Business magnate (born 1957)

Dalibor Dědek (born June 21, 1957) is a Czech businessman and cofounder of the Jablotron Group. According to Forbes in 2021, Dědek is the 59th wealthiest Czech, with a fortune exceeding 5 billion Czech crowns.

==Study and business==

Trained as an electrician at Sklostroj Turnov, Dalibor Dědek graduated from the Secondary School of Applied Arts in Jičín and graduated in 1983 from the Faculty of Electrical Engineering at the Czech Technical University in Prague. He worked as a programmer at LIberecké Automobilové Závody in Jablonec nad Nisou. After the Velvet Revolution he founded the company Jablotron with three cofounders. Under Dědek's leadership, the company flourished and developed into an internationally recognised, purely Czech manufacturer of security and communication technologies, largely imported to China. The basis of Jablotron's success was the development of its own line of products and its technological innovations. After twenty years in operation, Jablotron became one of the most successful Czech companies. In addition to security technology, Jablotron is renowned for its production of mobile phones. To maintain flexibility and the ability to react quickly, the company was later transformed into a holding company, Jablotron Group, as Dědek transferred a portion of his stake in the company to managers overseeing the company's operations. Concomitantly Dědek participates in research and development.

==Political activity==
In August 2017 Dědek announced that he would run for the STAN movement in the parliamentary elections. He was supposed to be the leader of the movement's candidacy in the Ústí nad Labem Region but withdrew his candidacy on 24 August 2017 and remained only a supporter of this movement.

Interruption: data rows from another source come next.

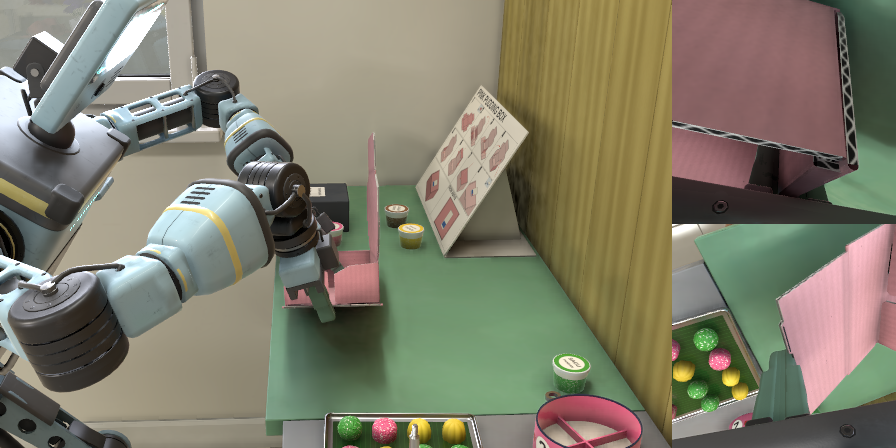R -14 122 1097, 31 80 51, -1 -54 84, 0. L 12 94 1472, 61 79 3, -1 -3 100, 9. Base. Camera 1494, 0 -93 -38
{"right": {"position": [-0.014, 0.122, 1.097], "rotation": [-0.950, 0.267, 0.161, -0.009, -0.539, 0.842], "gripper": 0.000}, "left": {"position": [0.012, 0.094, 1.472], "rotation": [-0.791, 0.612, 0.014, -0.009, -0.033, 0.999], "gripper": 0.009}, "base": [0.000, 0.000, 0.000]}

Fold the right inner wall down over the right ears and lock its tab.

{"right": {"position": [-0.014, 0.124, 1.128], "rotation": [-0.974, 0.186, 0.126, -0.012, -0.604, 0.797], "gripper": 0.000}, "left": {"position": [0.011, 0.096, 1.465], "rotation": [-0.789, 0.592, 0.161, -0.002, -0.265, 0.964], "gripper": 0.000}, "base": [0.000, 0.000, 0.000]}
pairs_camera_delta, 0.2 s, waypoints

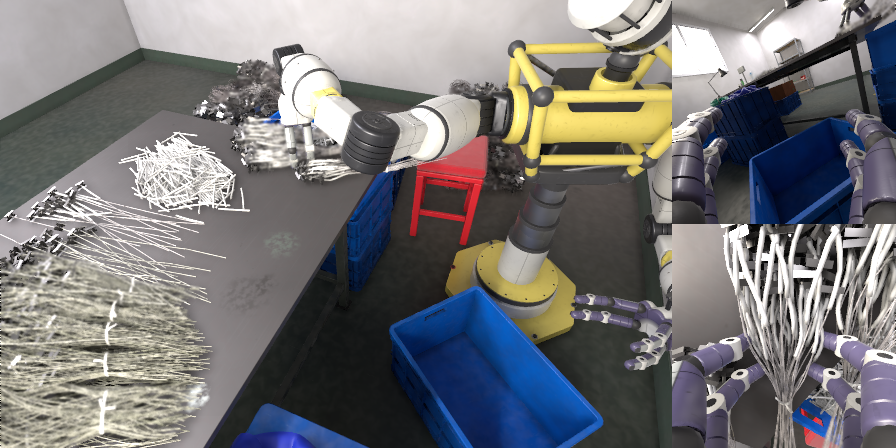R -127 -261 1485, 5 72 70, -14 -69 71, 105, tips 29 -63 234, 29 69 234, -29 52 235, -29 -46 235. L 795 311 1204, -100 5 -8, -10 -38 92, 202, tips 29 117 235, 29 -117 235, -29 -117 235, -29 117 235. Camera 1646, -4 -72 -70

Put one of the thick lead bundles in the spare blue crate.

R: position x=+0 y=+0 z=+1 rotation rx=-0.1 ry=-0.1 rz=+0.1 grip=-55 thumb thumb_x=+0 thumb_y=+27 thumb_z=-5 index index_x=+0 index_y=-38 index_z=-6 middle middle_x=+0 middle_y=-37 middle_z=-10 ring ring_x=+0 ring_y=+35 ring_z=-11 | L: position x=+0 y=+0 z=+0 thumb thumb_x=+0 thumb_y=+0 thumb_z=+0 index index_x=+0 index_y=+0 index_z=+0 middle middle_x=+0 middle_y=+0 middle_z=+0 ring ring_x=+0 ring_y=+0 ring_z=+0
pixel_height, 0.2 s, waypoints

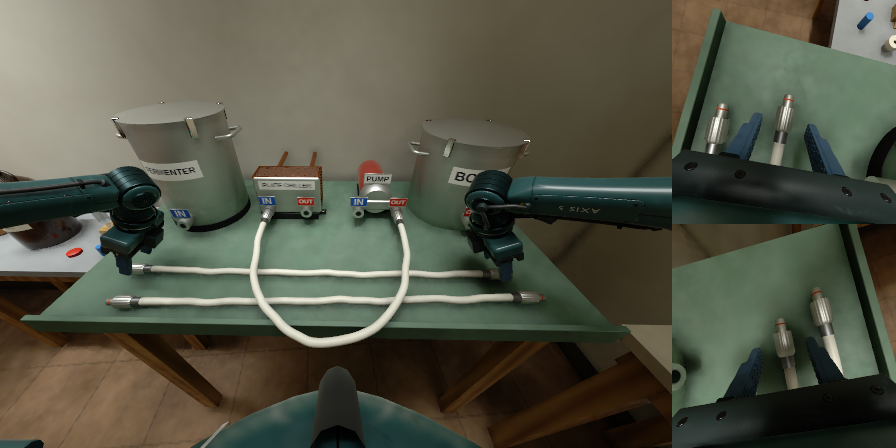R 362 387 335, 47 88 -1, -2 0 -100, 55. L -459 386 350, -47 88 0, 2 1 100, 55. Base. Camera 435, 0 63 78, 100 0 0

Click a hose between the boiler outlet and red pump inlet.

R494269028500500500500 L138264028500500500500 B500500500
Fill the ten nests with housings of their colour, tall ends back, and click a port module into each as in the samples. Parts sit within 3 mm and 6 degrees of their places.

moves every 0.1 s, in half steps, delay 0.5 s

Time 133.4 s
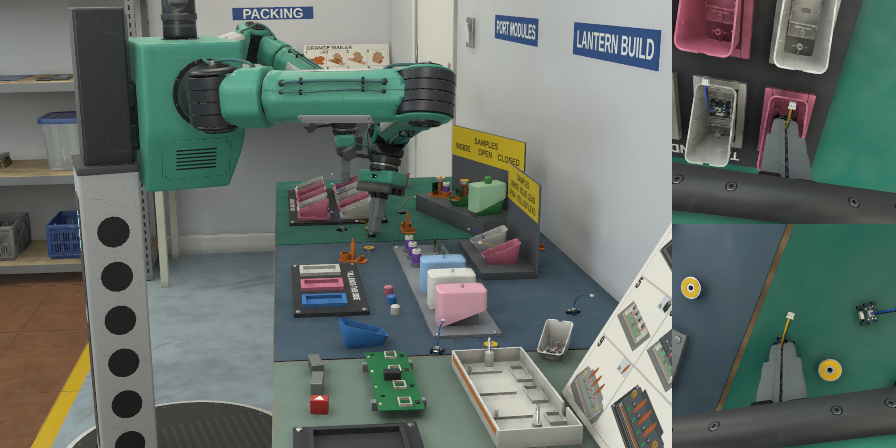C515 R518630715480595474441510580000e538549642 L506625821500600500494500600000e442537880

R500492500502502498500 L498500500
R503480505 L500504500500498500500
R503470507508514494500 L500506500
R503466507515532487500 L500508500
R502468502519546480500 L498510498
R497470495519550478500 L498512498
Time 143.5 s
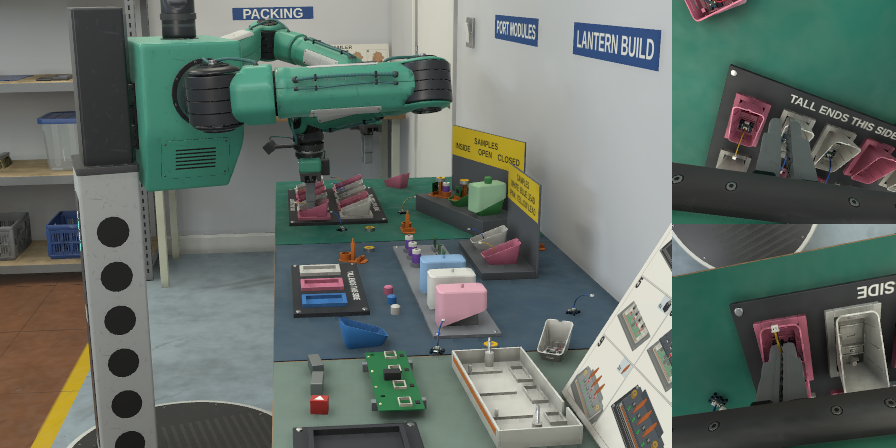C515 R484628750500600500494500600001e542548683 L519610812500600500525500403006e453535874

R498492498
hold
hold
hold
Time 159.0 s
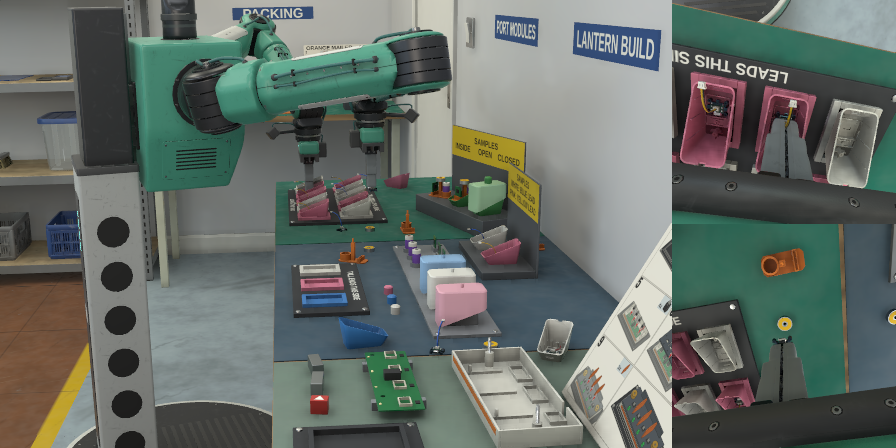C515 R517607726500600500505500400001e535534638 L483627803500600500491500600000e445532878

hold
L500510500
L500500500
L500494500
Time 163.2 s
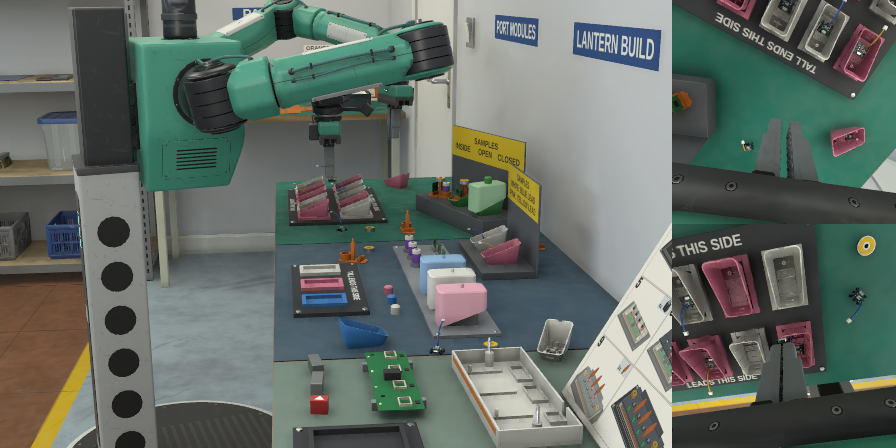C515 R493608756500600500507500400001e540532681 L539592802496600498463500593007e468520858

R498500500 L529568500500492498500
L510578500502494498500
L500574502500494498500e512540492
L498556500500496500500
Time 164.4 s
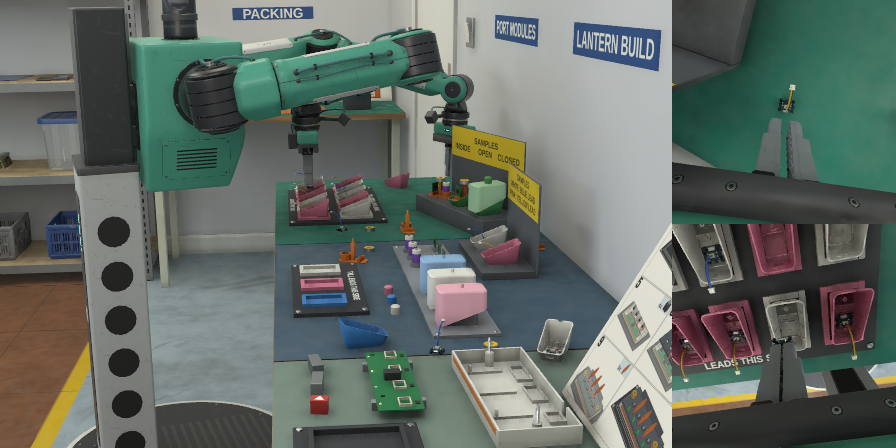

During the 2022 Russian invasion of Ukraine, Dědek ceased all Jablotron sales to Russia and Belarus. Moreover, he blocked all data services to existing Jablotron users in those countries, advising via uncensorable push notification: "We understand your outrage that Jablotron has blocked services to users in Russia. Please note that what is happening in Ukraine is not a peace mission. It is a brutal aggressive war in which the innocent are dying. Ukrainians, their wives and their children are dying, but Russian soldiers are also dying—your brothers and sons. However, we consider the violation to be right in a situation where it is intended to help end the aggression of war and kill people."

In May 2022 Dědek launched Gift for Putin (Darek pro Putina), a Czech campaign to raise funds by novel means for the military defence of Ukraine. In December 2022 Gift for Putin temporarily replaced Prague's controversial monument to Soviet Marshal Ivan Konev with a statue of Russian President Vladimir Putin depicted as a goblin switching off a gas valve, with a goal of later auctioning the work (titled "The Ahriman Demon", by artist/blacksmith Dušan Dostál) and donating proceeds to the purchase of weapons for Ukraine.

==Philanthropy==
Dalibor Dědek is recognised for socially responsible activities. During the years 1990–2015, under Dědek's leadership, Jablotron Group made financial contributions toward the establishment of a winter dormitory serving the homeless population of Prague, the extensive reconstruction of a former imitation jewellery store into a modern home for the elderly in Jablonec, in support of the Neuron Endowment Fund for the Support of Science, and toward the purchase of equipment for the Jablonec Hospital. Moreover, Jablotron Group under Dědek's direction plays a role in the management and protection of valuable mountain meadows in the Jizera Mountains. Some projects are directly supported by Dalibor Dědek, such as the resumption of operation of the Presidential Cottage in the Jizera Mountains.